静太妃尚且还在人世,裴仪祭奠的故人是谁,不言而喻。

裴晏眼前一黑,身影趔趄。

李贵赶忙搀住人,惊呼:“陛下!”

日光正好,朝曦显露。

裴晏直直吐出一口血,晕倒在雪地中。

当年得知沈鸾坠楼时,裴晏也是这般。

……

寝殿炉袅残烟,徐徐青烟氤氲。

李贵蹑手蹑脚从裴晏榻前退开,行至殿外,朝太医拱手:“陛下这身子……”

皇帝突发晕厥,实乃大事。整个太医院的太医都聚在殿外。

“李公公。”太医摇摇头,轻叹一声,“陛下是忧思过重,倘若心病不解,再好的良药,也无济于事。”

李贵瞪目,直直往后跌去两三步。

裴晏这心病乃沈鸾所致,如今沈鸾故去,他上哪找方子解开裴晏的心结。

太医无奈:“还是得劳烦李公公,多劝陛下歇息才是。”

年少咳血,可不是长寿征兆。

寝殿灯火通明,烛火足足燃了三天三夜,裴晏方从昏迷中醒来。

积攒的政务容不得他耽搁,只喝了半碗药,裴晏招手,唤李贵将奏折抱来。

李贵垂手,好言相劝:“太医说了,陛下这病还是得多歇息才是。”

裴晏不以为意:“朕的身子,朕心里有数。无妨,朕多吃半碗药就是了。”

李贵无可奈何,只能照做。好几次想开口,终又咽下了。

裴晏瞥一眼,不耐烦:“想说就说,支支吾吾是作甚?”

李贵双膝跪地,额头抵着地面:“陛下,丞相等人候在殿外,想……”

“想为户部尚书求情?”

李贵欲言又止,终不敢多言。

裴晏懒懒将奏折丢向一旁,少顷,方低笑出声:“朕若是真纳妃,她就真该恼朕了。”

裴晏还记得那年,春光无限好,不知谁家女子朝自己丢了桃花枝。后来不知谁起的谣言,说是裴晏要纳那人为妃。

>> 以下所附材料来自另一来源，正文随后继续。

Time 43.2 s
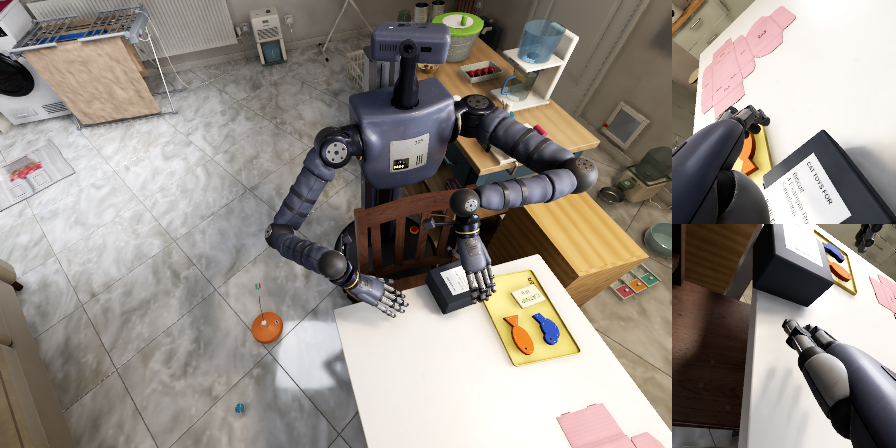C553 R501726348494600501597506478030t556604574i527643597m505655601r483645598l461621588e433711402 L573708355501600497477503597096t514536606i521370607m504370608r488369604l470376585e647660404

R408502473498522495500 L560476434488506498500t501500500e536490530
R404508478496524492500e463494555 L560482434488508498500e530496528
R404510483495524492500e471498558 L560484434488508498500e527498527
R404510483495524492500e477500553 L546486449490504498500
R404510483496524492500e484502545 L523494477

沈鸾听说,气势汹汹寻上门,少女遍身绫罗,云堆翠髻,气红了双眼。

她喊他阿珩。

她质问他纳妃一事是否属实。

又在裴晏甩袖离开时,急急提裙追了上去。

沈鸾双眼发红,攥着裴晏衣袖,低声和他道歉。

“阿珩,我以后再也不惹你生气了,你别纳妃好不好?”

彼时乌金西坠,晚霞满天。

少女眼中只有心上人一人的身影。

裴晏轻瞥一眼沈鸾,面无表情将她攥在手中的衣袖抽走。